Automated administrator
One of the key functions of the VTS microcode is to automate the function of the ADSM system administrator. An example of one self-configuring function is cartridge insertion. When cartridges are added in a standard ADSM installation, it is up to the system administrator to determine whether they are new cartridges or reinserted cartridges, then check them into ADSM as appropriate. Within a VTS, the microcode detects the insertion, determines whether it is a scratch or reinserted private cartridge, and checks it in for appropriate handling.

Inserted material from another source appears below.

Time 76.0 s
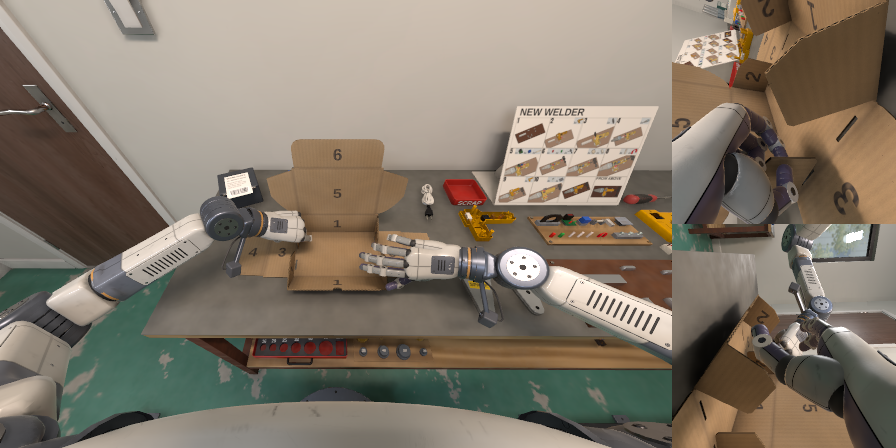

Another area in which the administrator is replaced is error handling (Figure 6)—a self-healing aspect of the VTS microcode. When the VTS accesses a logical volume in its cache, it does so using AIX read and write commands. The ADSM HSM client intercepts these commands and automatically recalls virtual volumes into the VTS cache if required. Most errors that occur are labeled either not ready or text busy by the HSM client. These errors are reported on a virtual-volume basis. For example, a recall failure is reported to the VTS microcode by the HSM client as a not ready error on the virtual volume. The actual error that occurred on the physical tape being recalled is reported by the ADSM server as a tape error.
Figure 6
One thread of the VTS microcode is dedicated to monitoring the ADSM server output. It builds a volume status table of reported physical tape errors. When the virtual tape daemon receives a not ready error, it calls a VTS error-handling thread that finds the physical tape on which the virtual volume is located and retrieves the appropriate physical tape error from the volume status table. This enables the VTS to take appropriate corrective action based on the error reported on the physical tape volume. In many cases, the errors are administrative errors and can be self-healed by the VTS microcode by taking the appropriate administrative actions. In other cases, the errors cannot be corrected by the VTS microcode, but information on the type of failure (e.g., missing or misplaced physical volume) can be provided to the user, who can then take appropriate action.
In the case of a text busy error while opening a virtual volume, the VTS microcode determines whether the file error occurred because another VTS microcode thread commanded ADSM to transfer the virtual volume from DASD to tape. Whenever the VTS microcode transfers a file from DASD to tape, it stores the filename in a common memory structure accessed by all VTS microcode components. The VTS error-handling thread checks the virtual volume that received the text busy error against these filenames and, if an error is found, it cancels the transfer process and the internal ADSM server session corresponding to that process. It waits until the file is freed and then instructs the virtual tape daemon to retry opening the virtual volume.
Occasionally, a physical tape has permanent read/write errors or enough temporary errors that it should no longer be used. The ADSM server detects this and makes the tape read-only. In addition, the VTS thread monitoring the ADSM server output makes tapes read-only on specific ADSM errors. The VTS microcode periodically checks for these tapes and processes them. It determines the current status of each virtual volume on the physical tape and attempts to recover it into cache. Virtual volumes that cannot be recovered are reported to the user. When the tape has had all recoverable data removed from it, it is ejected from the VTS, and the customer is notified. The data recovered into cache is premigrated onto other, good physical tapes.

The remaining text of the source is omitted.